Das Geschlecht der Telek war eines der ältesten und erlauchtesten und nahm bereits einen hohen Rang ein zu Anfang des 16. Jahrhunderts, als das rumänische Land um seine Unabhängigkeit rang. Mit allen politischen Vorgängen, welche die Geschichte dieser Länder ausmachen, aufs engste vermischt, steht das ruhmreiche Geschlecht der Telek in den Annalen Rumäniens mit ehernem Griffel verzeichnet.

Zur Zeit minder vom Schicksal begünstigt, als jene berühmte Buche des Karpathenschlosses, der noch immer drei Hauptäste verblieben sind, sieht das Geschlecht der Telek sich beschränkt auf einen einzigen Ast oder Zweig, auf die Teleks von Krajowa, als deren letzter Schößling der junge Edelmann galt, der eben in Werst eingekehrt war.

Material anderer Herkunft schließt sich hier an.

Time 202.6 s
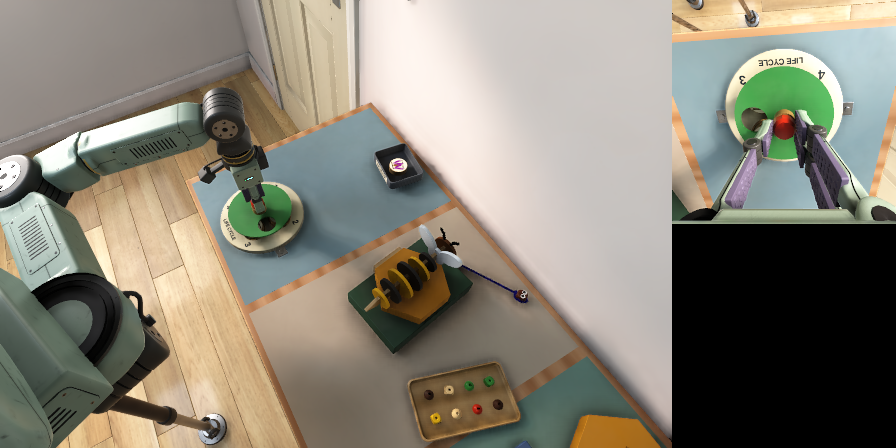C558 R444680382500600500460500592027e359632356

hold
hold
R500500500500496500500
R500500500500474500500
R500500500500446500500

Während der Kindheit hatte Franz sein Ahnenschloß, in welchem seine Eltern, der Graf und die Gräfin Telek wohnten, nie verlassen. Die Abkömmlinge dieses Geschlechts genossen hohen Ansehens und machten von ihrem Reichtum den vornehmsten Gebrauch. Die ungezwungene, bequeme Lebensweise des Landadels nötigte sie kaum mehr als einmal im Jahre, ihrer Herrschaft Krajowa den Rücken zu wenden, und in der Regel nie weiter als nach der nur wenige Meilen entfernten gleichnamigen Bezirkshauptstadt, in welcher sich all ihre Geschäfte abwickeln ließen, zu reisen.

Eine solche Lebensweise mußte notwendigerweise die Erziehung ihres einzigen Sohnes beeinflussen, und die Umgebung, in welcher Franz seine Jugend verlebt hatte, ihre Wirkung auf ihn lange üben. Zum Lehrer hatte er einen greisen Priester, italienischer Herkunft, der ihm natürlich nur das Wissen beibringen konnte, das er selbst besaß, und bedeutend war dasselbe nicht. Zum Jüngling herangewachsen, verfügte Franz nur über höchst unzulängliche Kenntnisse. Die Jagd war seine Leidenschaft, sein eigentlicher Zeitvertreib, bei Tag und bei Nacht schweifte er durch die Felder und Wälder, hetzte Hirsche und Keiler und ging dem Raubzeug im Gebirge mit dem Messer zu Leibe. Er galt im Lande als der unerschrockenste, tapferste Weidmann, und manches Heldenstück von ihm war in der Leute Munde.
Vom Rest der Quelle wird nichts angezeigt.